Chyna raised her voice: “Ariel.”
The girl failed to look up.
Louder still, all but shouting it through the screened port in the padded door:
“Ariel!”
In the chair, knees primly together, the book in her lap, head bowed to the page, wings of hair hiding most of her face, Ariel sat as if deaf—or as if she were a girl in the back of a closet, tuning out the shouted arguments of drunk and drug-sodden adults, tuning out further and further until she was in a great deep silent place of her own, untouchable.
Chyna recalled times, as a young girl, when simply hiding from her mother and her mother’s more dangerous friends had not provided her with a sufficient sense of security. Sometimes the arguments or the celebrations became too violent or too boisterous; the chaos of noise and crazy laughter and cursing spun like a tornado around her even where she had concealed herself, and her fear spiraled out of control, until she thought that her heart would burst or her head explode. Then she went away to more welcoming places in her mind, through the back of the old wardrobe into the land of Narnia, which she had read about in the wonderful books of Mr. C. S. Lewis, or to visit Toad Hall and the Wild Wood from
The Wind in the Willows,
or into realms that she herself invented.

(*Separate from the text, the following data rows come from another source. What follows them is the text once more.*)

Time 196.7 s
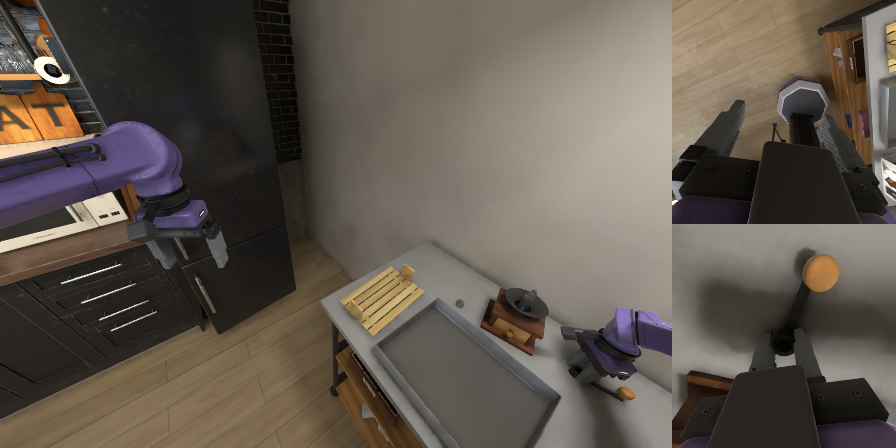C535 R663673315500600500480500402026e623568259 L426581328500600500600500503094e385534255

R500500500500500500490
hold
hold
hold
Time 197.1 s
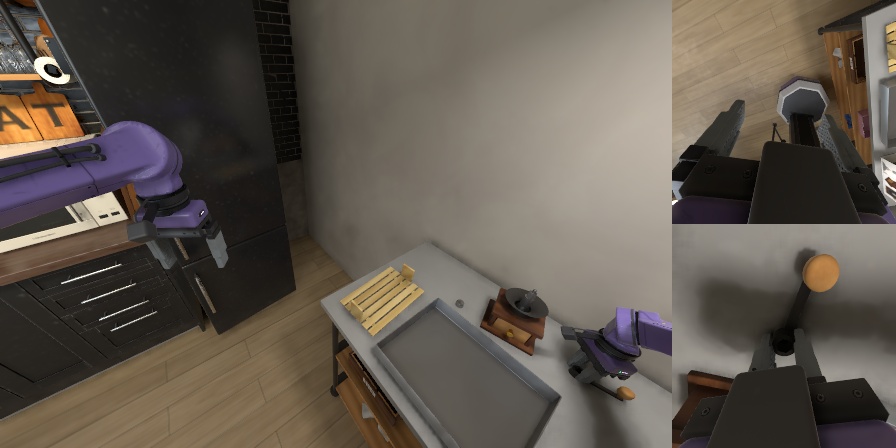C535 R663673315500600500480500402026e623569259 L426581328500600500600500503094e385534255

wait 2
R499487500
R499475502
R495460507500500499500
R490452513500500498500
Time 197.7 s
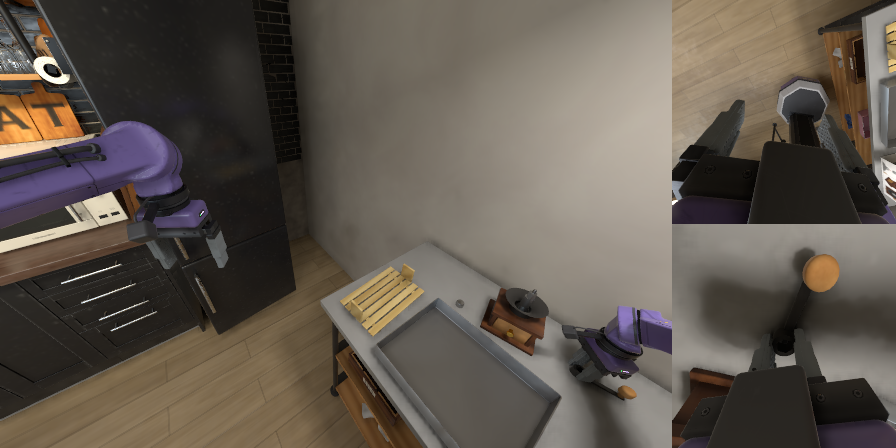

She had always been able to come back from those escapements. But on occasion, she had thought about how wonderful it would be to stay in that faraway place, where neither her mother nor her mother’s kind would ever be able to find her again, no matter how hard they looked. In those exotic kingdoms, there was often danger, but there were also true and faithful friends like none found on
this
side of magical wardrobes.
Now, peering through the screened port at the girl in the chair, Chyna was sure that Ariel had sought refuge in just such a far place and was detached from this sorry world in every way that counted. After a year in this dismal hole, from time to time suffering the attentions of the sociopath upstairs, perhaps she had wandered so far along the road of inner adventure that she could not easily—or ever—return.
In fact, the girl raised her gaze from the book and sat staring neither at Chyna’s face in the door port nor apparently at anything in the room, but at something in a world twice removed from this one. Even in the inadequate rose light, Chyna could see that Ariel’s eyes were out of focus and as strange as the eyes of any of the dolls that surrounded her.